Effects of shallow non-inversion tillage on sandy loam soil properties and winter rye yield in organic farming

Due to an expected improvement of soil quality and soil water storage, the substitution of mouldboard ploughing by reduced tillage was identified as a potential climate change adaptation measure for organic farming in a relatively dry region with a humid continental climate. In a field trial on a sandy loam soil in eastern Germany, reduced tillage was carried out to 6 cm soil depth by means of a ring cutter and compared to mouldboard ploughing with 25 cm tillage depth. In the present study, the influence of ring cutter tillage on soil properties was investigated for the first time. The effects of shallow ring cutter tillage on soil physical parameters, soil organic matter distribution, soil mineral nitrogen content, total nitrogen uptake by the crop, root content, and grain yield of organically grown winter rye (Secale cereale L.) were analysed in the uppermost 20 cm of a sandy loam soil and compared to those of mouldboard ploughing.

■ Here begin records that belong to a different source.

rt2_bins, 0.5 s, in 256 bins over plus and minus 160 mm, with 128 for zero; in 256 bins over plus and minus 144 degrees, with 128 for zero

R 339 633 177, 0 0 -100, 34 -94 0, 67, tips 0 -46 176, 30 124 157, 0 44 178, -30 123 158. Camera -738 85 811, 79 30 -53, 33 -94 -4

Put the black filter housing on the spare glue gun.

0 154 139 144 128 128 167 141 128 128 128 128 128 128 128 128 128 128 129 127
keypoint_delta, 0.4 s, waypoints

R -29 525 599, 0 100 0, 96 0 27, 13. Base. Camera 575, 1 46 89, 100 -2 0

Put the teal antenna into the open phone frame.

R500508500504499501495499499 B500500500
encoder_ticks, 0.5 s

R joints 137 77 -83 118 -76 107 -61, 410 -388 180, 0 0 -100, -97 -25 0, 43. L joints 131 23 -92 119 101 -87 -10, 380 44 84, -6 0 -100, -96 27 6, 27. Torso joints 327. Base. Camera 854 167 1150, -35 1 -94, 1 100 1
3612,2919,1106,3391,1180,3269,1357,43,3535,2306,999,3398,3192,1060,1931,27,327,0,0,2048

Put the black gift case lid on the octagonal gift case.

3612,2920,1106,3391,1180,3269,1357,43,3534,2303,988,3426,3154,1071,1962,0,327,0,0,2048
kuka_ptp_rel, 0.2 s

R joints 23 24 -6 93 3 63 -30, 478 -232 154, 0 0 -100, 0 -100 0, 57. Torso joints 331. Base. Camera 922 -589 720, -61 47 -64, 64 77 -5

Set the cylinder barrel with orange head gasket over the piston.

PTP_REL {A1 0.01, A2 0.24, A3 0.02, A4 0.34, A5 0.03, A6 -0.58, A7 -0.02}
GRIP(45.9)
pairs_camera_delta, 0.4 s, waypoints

Under ring cutter tillage, soil bulk density was in 8-20 cm soil depth by up to 15% higher than under mouldboard ploughing. In 9-15 cm soil depth, ring cutter tillage resulted in smaller contents of coarse macropores and mesopores, more micropores, and an 11% smaller available water capacity compared to mouldboard ploughing. The total nitrogen uptake by winter rye was in the ring cutter treatment by up to 44% smaller than in the mouldboard plough treatment. Root content was up to 209% higher in 1-6 cm soil depth and up to 71% smaller in 8-20 cm soil depth after ring cutter tillage than after mouldboard ploughing. Winter rye yield declined by 22-43% in the ring cutter treatment relative to the mouldboard plough treatment. Shallow ring cutter tillage resulted in a root growth-restricting soil compaction in the non-tilled soil layers below 6 cm depth and led to a limitation of nitrogen mineralisation until spring. Both effects likely caused the considerable reduction of crop yield. The results suggest that shallow ring cutter tillage in organic farming seems to be not suitable for sandy loam soils as long as the risk of a soil compaction-induced limitation of root growth and nitrogen supply cannot be minimised.

Automated summary

This study investigated the potential climate change adaptation measure of reduced tillage for organic farming in a relatively dry region. The results showed that shallow ring cutter tillage on sandy loam soil led to increased soil bulk density, decreased available water capacity, and reduced crop yield.